129: Each line at level
130: .IB n \(pl1
131: is under the control of the line at level
132: .IB n
133: most closely preceding it in the magic file.
134: If the test on a line at level
135: .I n
136: succeeds, the tests specified in all the subsequent lines at level
137: .IB n \(pl1
138: are performed, and the messages printed if the tests succeed. The next
139: line at level
140: .I n
141: terminates this.
142: If the first character following the last
143: .B >
144: is a
145: .B (
146: then the string after the parenthesis is interpreted as an indirect offset.

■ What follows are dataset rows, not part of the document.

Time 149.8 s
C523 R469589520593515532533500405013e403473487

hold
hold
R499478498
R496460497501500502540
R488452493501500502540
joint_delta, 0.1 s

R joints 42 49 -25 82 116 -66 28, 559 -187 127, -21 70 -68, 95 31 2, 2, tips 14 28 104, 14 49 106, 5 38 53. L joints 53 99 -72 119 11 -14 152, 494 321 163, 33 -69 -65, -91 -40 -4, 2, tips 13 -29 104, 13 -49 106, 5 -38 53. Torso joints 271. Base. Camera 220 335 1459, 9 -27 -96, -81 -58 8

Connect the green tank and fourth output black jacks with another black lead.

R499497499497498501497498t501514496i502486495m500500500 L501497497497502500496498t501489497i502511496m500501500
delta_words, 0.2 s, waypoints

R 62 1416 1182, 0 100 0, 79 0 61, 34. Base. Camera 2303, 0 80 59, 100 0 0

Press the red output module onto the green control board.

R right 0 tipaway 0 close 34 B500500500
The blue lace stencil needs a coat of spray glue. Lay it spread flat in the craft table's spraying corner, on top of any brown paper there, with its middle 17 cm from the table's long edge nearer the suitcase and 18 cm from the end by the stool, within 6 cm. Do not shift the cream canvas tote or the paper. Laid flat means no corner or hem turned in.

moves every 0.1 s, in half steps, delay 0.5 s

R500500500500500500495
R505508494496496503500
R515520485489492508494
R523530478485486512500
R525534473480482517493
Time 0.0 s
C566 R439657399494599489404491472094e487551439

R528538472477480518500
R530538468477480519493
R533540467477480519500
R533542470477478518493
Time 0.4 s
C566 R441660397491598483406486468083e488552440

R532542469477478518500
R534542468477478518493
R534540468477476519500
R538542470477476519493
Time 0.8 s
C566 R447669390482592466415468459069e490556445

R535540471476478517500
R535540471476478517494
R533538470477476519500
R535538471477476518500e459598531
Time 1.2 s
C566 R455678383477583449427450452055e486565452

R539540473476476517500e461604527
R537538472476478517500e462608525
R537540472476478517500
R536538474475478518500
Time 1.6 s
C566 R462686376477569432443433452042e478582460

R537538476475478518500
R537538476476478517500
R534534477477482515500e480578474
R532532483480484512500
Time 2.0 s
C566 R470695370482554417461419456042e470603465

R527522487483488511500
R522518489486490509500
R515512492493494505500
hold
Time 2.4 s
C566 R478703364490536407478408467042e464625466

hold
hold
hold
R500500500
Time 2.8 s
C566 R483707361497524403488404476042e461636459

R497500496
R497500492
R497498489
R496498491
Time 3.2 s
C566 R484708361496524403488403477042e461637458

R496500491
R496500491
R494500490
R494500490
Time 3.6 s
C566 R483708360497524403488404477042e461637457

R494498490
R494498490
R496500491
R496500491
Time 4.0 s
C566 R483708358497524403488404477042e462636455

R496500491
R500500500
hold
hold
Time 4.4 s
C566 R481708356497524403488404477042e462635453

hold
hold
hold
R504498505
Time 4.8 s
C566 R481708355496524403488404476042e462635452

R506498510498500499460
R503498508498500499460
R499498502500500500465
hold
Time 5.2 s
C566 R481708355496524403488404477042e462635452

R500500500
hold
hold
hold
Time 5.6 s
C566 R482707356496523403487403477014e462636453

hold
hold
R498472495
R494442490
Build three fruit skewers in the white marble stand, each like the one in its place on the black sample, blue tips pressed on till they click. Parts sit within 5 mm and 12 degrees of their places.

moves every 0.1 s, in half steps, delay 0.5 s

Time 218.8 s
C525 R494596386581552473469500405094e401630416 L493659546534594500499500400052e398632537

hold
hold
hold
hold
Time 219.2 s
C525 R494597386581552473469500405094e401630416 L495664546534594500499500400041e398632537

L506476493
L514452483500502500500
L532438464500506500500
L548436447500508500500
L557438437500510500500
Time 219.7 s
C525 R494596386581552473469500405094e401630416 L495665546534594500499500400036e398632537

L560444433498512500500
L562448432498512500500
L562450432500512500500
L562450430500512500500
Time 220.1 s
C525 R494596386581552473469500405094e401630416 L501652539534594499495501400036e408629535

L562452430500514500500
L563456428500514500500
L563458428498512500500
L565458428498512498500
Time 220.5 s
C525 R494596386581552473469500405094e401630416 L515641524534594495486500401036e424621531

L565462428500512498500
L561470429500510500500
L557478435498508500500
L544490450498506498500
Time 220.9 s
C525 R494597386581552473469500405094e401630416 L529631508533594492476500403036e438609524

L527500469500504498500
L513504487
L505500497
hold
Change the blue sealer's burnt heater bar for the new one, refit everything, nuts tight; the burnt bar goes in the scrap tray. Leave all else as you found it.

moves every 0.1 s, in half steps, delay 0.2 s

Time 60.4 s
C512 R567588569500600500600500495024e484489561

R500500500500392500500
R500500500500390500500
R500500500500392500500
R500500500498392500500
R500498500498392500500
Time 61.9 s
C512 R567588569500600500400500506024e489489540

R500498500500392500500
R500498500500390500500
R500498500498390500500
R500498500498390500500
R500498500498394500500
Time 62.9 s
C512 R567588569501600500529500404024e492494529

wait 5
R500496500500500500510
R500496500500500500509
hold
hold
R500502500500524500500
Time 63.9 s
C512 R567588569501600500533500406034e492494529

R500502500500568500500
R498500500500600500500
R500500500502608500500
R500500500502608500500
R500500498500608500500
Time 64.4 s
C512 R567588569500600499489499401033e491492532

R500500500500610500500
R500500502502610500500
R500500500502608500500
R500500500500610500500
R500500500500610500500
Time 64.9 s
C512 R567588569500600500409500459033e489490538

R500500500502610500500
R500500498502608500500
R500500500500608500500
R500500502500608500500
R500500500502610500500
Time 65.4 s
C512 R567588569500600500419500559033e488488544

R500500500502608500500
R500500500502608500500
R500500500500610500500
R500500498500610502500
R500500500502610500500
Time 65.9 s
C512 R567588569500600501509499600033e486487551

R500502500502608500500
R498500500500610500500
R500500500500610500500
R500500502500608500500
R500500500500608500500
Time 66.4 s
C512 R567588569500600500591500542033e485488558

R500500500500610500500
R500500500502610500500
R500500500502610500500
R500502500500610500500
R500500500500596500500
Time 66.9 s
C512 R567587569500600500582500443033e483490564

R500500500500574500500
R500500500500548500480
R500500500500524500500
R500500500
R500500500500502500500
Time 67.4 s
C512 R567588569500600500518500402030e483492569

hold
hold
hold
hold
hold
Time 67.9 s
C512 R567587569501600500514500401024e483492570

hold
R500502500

147: That means that the number after the parenthesis is used as an offset in
148: the file. The value at that offset is read, and is used again as an offset
149: in the file. Indirect offsets are of the form:
150: .BI (( x [.[bsl]][+-][ y ]).
151: The value of
152: .I x
153: is used as an offset in the file. A byte, short or long is read at that offset
154: depending on the
155: .B [bsl]
156: type specifier. To that number the value of
157: .I y
158: is added and the result is used as an offset in the file. The default type
159: if one is not specified is long.
160: .SH BUGS
161: The formats
162: .IR long ,
163: .IR belong ,
164: .IR lelong ,
165: .IR short ,
166: .IR beshort ,
167: .IR leshort ,
168: .IR date ,
169: .IR bedate ,
170: and
171: .I ledate
172: are system-dependent; perhaps they should be specified as a number
173: of bytes (2B, 4B, etc),
174: since the files being recognized typically come from
175: a system on which the lengths are invariant.
176: .PP
177: There is (currently) no support for specified-endian data to be used in
178: indirect offsets.
179: .SH SEE ALSO
180: .IR file (1)
181: \- the command that reads this file.
182: .\"
183: .\" From: guy@sun.uucp (Guy Harris)
184: .\" Newsgroups: net.bugs.usg
185: .\" Subject: /etc/magic's format isn't well documented
186: .\" Message-ID: <2752@sun.uucp>
187: .\" Date: 3 Sep 85 08:19:07 GMT
188: .\" Organization: Sun Microsystems, Inc.
189: .\" Lines: 136
190: .\"
191: .\" Here's a manual page for the format accepted by the "file" made by adding
192: .\" the changes I posted to the S5R2 version.
193: .\"
194: .\" Modified for Ian Darwin's version of the file command.